South Africa’s democracy stands at a perilous crossroads. The legal architecture of administrative justice and dignity remains among the world’s most progressive, yet for millions of citizens, the everyday experience is one of alienation, indignity, and unfulfilled constitutional promises. The virtues of patience and reconciliation—once crucial to a peaceful transition—have been weaponized into tools of complacency, allowing political and bureaucratic elites to defer accountability and betray the vulnerable.

Episodic rebellions remind us of the people’s latent power, but without sustained, systemic challenge, the status quo largely endures. Transforming an undignified democracy into one worthy of its constitutional promise demands not only technical reforms in governance but a deeper moral and political reawakening. Real accountability must be restored. Corrupt officials must be prosecuted swiftly, and commission recommendations implemented with urgency and transparency. A responsive administration must be rebuilt by reprofessionalizing the civil service, strengthening technical expertise, and reinvigorating the Batho Pele principles that prioritize the lived experiences of citizens.

Tangible justice must also be made visible. Delivering housing, disbursing TRC reparations, honoring veterans’ benefits, and accelerating land restitution are urgent steps toward rebuilding public trust. Economic inclusion must be pursued, not only through redistribution but by supporting emerging entrepreneurs, land reform beneficiaries, and investing seriously in youth skills development. At the same time, civic engagement must be deepened, barriers to participation must be lowered, and protest must be valued not as a threat but as a vital feedback mechanism for a democracy struggling to renew itself.
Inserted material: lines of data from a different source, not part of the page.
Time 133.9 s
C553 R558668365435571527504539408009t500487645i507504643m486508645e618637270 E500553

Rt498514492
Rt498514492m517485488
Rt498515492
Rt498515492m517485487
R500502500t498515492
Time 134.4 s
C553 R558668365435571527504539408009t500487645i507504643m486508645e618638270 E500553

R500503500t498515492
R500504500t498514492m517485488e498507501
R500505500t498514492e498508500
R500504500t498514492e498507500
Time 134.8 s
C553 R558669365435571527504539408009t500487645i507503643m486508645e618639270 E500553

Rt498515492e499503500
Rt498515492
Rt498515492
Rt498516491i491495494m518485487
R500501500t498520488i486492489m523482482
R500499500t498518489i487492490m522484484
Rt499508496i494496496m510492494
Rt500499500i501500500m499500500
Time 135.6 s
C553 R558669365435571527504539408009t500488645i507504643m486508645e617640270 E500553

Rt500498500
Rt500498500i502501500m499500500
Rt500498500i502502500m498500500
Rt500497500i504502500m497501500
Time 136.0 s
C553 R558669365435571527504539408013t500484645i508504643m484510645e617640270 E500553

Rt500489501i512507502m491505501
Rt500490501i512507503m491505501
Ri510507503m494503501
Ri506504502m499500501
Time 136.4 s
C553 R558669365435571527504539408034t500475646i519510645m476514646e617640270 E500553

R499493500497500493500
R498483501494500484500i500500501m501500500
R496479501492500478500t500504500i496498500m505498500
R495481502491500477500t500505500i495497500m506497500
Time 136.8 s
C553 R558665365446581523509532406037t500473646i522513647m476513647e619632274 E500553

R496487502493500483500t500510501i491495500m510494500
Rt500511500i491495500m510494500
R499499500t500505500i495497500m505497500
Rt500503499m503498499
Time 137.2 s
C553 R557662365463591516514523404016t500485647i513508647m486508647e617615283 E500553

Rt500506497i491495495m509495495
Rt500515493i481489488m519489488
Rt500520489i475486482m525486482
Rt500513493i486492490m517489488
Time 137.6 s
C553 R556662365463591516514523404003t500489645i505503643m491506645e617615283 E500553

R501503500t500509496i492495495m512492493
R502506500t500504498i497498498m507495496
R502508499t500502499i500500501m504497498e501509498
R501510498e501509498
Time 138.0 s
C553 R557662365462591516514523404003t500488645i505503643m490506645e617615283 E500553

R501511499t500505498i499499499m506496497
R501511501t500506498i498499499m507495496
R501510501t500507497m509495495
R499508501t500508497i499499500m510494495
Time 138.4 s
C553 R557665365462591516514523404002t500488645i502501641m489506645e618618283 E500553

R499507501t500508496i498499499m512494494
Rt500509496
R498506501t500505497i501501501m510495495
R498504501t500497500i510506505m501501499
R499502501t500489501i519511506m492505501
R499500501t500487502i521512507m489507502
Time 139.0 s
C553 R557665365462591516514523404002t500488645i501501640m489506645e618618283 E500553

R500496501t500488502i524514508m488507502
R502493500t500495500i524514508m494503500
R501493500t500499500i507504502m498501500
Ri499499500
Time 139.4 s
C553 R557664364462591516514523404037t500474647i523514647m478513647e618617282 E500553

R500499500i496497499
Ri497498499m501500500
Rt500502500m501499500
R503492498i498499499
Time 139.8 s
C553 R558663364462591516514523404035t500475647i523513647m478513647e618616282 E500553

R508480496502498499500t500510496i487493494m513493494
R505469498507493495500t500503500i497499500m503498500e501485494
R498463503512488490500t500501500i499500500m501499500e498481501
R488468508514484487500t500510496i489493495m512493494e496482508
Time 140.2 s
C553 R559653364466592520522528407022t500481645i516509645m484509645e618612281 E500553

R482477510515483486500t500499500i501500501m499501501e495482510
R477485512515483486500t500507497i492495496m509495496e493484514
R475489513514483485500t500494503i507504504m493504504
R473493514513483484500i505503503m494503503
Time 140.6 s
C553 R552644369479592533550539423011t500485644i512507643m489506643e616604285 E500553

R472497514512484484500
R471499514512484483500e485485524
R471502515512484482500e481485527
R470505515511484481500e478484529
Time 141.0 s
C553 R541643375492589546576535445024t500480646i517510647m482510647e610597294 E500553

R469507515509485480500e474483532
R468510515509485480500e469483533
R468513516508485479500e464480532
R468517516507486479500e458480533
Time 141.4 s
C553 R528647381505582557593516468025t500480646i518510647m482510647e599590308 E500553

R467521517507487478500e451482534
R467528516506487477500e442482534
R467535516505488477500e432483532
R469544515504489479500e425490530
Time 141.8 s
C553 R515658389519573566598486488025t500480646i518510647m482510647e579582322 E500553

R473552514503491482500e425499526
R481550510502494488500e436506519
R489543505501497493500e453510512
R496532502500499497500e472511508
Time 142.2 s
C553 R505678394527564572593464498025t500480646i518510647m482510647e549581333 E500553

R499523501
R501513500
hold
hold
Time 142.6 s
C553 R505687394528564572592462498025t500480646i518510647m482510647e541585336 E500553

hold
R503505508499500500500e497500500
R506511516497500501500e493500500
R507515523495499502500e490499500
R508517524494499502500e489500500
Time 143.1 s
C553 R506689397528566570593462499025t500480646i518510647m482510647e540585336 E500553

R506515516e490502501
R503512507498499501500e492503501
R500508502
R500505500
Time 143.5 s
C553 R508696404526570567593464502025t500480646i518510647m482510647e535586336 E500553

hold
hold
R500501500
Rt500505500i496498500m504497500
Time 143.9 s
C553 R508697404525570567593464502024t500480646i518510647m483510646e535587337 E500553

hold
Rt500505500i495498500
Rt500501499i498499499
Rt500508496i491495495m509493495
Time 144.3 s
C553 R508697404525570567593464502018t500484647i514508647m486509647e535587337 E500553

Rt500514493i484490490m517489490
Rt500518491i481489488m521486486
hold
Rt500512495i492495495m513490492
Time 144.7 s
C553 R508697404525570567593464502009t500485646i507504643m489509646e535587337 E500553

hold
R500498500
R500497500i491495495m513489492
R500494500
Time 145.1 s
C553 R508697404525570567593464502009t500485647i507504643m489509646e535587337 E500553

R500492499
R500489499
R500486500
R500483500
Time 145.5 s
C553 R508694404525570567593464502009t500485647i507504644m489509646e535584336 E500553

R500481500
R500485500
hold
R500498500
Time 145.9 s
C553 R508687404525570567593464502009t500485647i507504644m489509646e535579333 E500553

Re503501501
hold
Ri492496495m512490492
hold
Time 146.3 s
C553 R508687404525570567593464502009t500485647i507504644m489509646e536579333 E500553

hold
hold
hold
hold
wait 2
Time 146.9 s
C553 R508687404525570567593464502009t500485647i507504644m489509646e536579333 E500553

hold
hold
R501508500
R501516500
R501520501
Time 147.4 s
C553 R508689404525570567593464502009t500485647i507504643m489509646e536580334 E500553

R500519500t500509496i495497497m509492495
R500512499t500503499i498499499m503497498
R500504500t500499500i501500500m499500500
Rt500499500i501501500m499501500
Only by aligning constitutional promises with substantive, visible outcomes—where an ordinary grandmother can say, “My rights are respected, and my voice matters”—can South Africa honor its past sacrifices and restore its moral authority. The next decades will demand impatience from citizens and responsiveness from leaders. If that challenge is met, administrative justice will  be no longer a legal abstraction but a lived, daily reality for all.